As I set aside Paris my eye wandered to the two images that were the most uncomfortable for me to look at, they were reminders of how different our lives are now from those that I manifested on that board in 2020. I had put them away somewhere dark, out of my line of vision and when I brought them out into the light, I had a physical reaction to them. I think I might have muttered, “wow” or “yikes” to myself and innately I felt like I should hide or destroy them as quickly as I could. I felt embarrassed at my arrogant assertion that because you want something you can have it, and even more deeply ashamed at the belief that the wanting itself will always be there. My eyes suddenly began to fill with tears and I felt a catch in my throat. I picked up the first picture, a black and white of a beautiful woman gazing out an open window, the curtain blowing slightly in the breeze. Dressed in a silk robe, she looked peaceful and serene as she rested her left hand lovingly on top of the naked curve of her pregnant belly and her right hand below it. Hopeful and calm, looking out the window with certainty, I knew I wanted what she seemed to have in this photo. My eyes found their way to the next logical vision on this board, a tiny beautiful human wrapped in a blanket hugging itself, probably from some photographer’s newborn portfolio.
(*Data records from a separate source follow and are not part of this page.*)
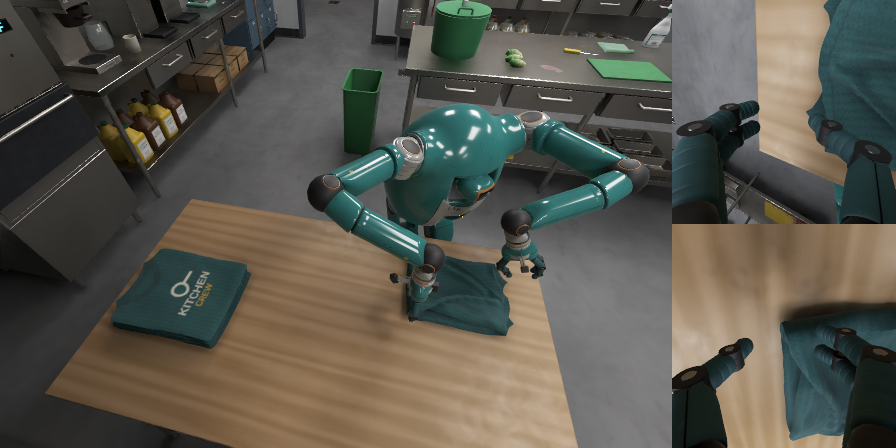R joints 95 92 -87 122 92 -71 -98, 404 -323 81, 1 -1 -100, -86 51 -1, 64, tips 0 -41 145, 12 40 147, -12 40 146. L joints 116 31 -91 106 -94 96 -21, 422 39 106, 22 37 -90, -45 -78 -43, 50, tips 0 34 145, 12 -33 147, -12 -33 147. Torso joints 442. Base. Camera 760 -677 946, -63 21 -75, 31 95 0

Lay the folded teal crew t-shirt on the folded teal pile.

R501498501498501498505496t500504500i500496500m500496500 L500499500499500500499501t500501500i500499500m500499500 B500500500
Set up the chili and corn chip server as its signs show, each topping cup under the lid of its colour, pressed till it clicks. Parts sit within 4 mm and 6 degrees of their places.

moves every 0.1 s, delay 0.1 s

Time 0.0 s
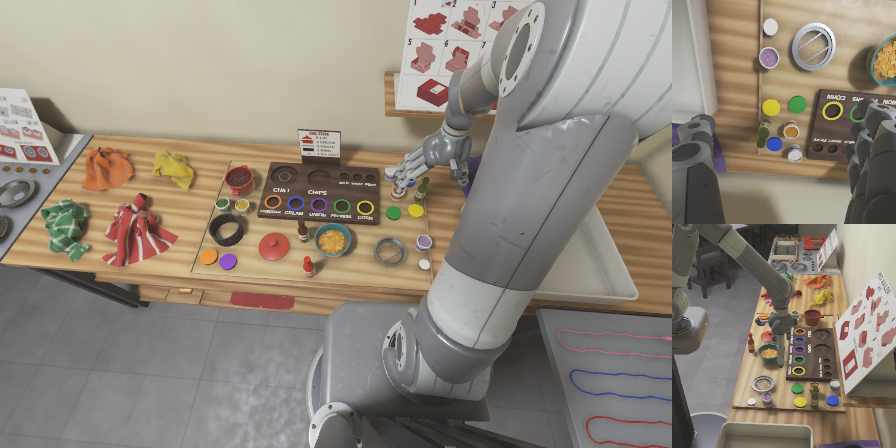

This one dream, one grand vision had not, and may never, come to fruition and I had truly mourned that truth, but I hadn’t mourned the lost desire and the zeal for the dream. The realization of impermanence, not just our own, but that of our designs and ambitions is a difficult one to accept, but ultimately freeing. Freeing because it means we are capable of great change and adaptation, if our yearnings don’t materialize it doesn’t mean our lives have any less meaning or that we stop envisioning what our future lives might look like. My first instinct may have been to bury the existence of what I wished for, but didn’t receive, because that implies failure, so better to hide the evidence, “What dream? What failure?” By looking directly at those photos and acknowledging it I not only saw what was lost, but what was gained. I could see how I have grown since I pieced together that board, how my perspective has shifted and my capacity to persevere has increased. I’m not putting all my old dreams away completely, but I am making room for the new.

The quote I had hanging on the board was from Aristotle, “We are what we repeatedly do, excellence, then, is not an act, but a habit.” I think any goal or dream that we have is generally only achieved when we relentlessly work towards it, this doesn’t insure you will reach it, but it certainly increases the odds. Doing the work is the habit, but I think creating and revising those dreams and visions is a habit too and an important one at that. Pulling out and examining your internal compass is never a wasted exercise.

After I gathered all the photos into a pile I waited until I had fully composed myself and then walked into the kitchen, “hey, should I keep these?” I said to Jarrett as I held out all the vision board images for him to see. He paused for a moment looking over the images and then said “not if you don’t want to,” and then with a thoughtful smile, “we can always make a new one.”